SimHash
What it is
SimHash generates a compact hash (fingerprint) of a document such that documents with similar content have similar hashes. Unlike cryptographic hashing, SimHash preserves proximity in hash space, enabling fast approximate similarity via Hamming distance.
How it works
Algorithm:
- Extract ngrams or features from document
- For each feature, compute hash (e.g., SHA-1)
- Weight each hash bit: if feature is important, add/subtract from accumulator
- Final fingerprint: hash accumulator to bit string (sign of each bit position)
- Similarity: Hamming distance between fingerprints approximates cosine similarity
Result: k-bit hash where Hamming distance ≤ d correlates with cosine similarity threshold.
[illustrate: Document feature extraction, hash bit accumulation, final fingerprint generation; show Hamming distance between two similar fingerprints]
Example
Document 1 features: ngrams {the, cat, sat, on, mat} Document 2 features: ngrams {the, cat, sat, on, mat, red} (95% overlap)
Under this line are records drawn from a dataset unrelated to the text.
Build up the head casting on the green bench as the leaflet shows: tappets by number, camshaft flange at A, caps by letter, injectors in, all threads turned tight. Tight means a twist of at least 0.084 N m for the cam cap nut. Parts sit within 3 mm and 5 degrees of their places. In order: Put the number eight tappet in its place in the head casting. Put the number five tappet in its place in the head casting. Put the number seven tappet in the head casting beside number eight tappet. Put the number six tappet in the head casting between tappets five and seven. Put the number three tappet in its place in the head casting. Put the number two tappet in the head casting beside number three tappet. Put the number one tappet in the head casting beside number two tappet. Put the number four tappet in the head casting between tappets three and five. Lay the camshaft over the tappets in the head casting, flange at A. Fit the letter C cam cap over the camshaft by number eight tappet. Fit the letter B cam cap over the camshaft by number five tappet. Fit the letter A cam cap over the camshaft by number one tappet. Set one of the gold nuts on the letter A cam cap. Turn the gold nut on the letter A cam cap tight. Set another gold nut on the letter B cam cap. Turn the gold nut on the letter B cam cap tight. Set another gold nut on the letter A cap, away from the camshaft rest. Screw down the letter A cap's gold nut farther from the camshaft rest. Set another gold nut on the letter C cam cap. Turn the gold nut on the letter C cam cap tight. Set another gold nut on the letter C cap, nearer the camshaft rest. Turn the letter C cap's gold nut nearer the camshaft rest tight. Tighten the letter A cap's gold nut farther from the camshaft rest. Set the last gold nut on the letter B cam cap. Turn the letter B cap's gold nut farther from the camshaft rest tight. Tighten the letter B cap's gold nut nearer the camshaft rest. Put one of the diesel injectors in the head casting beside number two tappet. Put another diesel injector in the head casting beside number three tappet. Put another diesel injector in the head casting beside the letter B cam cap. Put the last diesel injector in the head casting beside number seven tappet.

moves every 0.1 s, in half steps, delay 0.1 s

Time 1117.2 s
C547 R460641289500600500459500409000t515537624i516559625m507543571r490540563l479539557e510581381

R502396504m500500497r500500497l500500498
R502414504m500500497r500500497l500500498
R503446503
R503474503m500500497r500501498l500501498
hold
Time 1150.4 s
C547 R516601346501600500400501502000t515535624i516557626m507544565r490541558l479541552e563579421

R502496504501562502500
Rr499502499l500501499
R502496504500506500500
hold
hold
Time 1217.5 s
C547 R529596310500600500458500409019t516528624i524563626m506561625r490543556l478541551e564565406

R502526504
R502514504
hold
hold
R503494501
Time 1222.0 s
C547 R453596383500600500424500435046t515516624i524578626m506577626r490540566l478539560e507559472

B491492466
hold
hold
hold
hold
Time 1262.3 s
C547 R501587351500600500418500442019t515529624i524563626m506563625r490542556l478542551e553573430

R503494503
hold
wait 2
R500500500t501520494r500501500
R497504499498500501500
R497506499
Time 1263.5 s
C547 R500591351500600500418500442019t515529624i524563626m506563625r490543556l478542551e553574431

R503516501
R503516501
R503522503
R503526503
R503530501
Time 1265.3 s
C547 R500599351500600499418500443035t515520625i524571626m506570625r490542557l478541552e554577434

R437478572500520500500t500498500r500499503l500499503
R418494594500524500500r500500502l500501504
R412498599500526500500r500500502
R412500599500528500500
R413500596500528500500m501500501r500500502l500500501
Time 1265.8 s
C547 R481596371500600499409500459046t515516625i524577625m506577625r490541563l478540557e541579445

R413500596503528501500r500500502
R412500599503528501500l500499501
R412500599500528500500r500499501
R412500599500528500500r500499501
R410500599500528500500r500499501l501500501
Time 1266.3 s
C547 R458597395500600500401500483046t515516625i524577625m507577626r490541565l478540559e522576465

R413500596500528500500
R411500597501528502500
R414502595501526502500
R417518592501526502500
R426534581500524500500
SimHashes differ in only 1-2 bits (out of 64), Hamming distance ≈ 2. Documents with 95% ngram overlap have small Hamming distance.
Variants and history
Developed at Google for near-duplicate detection in web search (Charikar, 2002). Efficient and effective for document deduplication at scale. Variants with different hash lengths and weighting schemes. Related to semantic hashing and learned similarity-preserving hashes.
When to use it
Near-duplicate document detection at billion-scale. Web crawling and search indexing. Efficient similarity threshold filtering: exact Hamming distance computation for candidate pruning. Fast approximate similarity check before expensive ranking. Balance fingerprint size (64-256 bits) for accuracy vs. speed.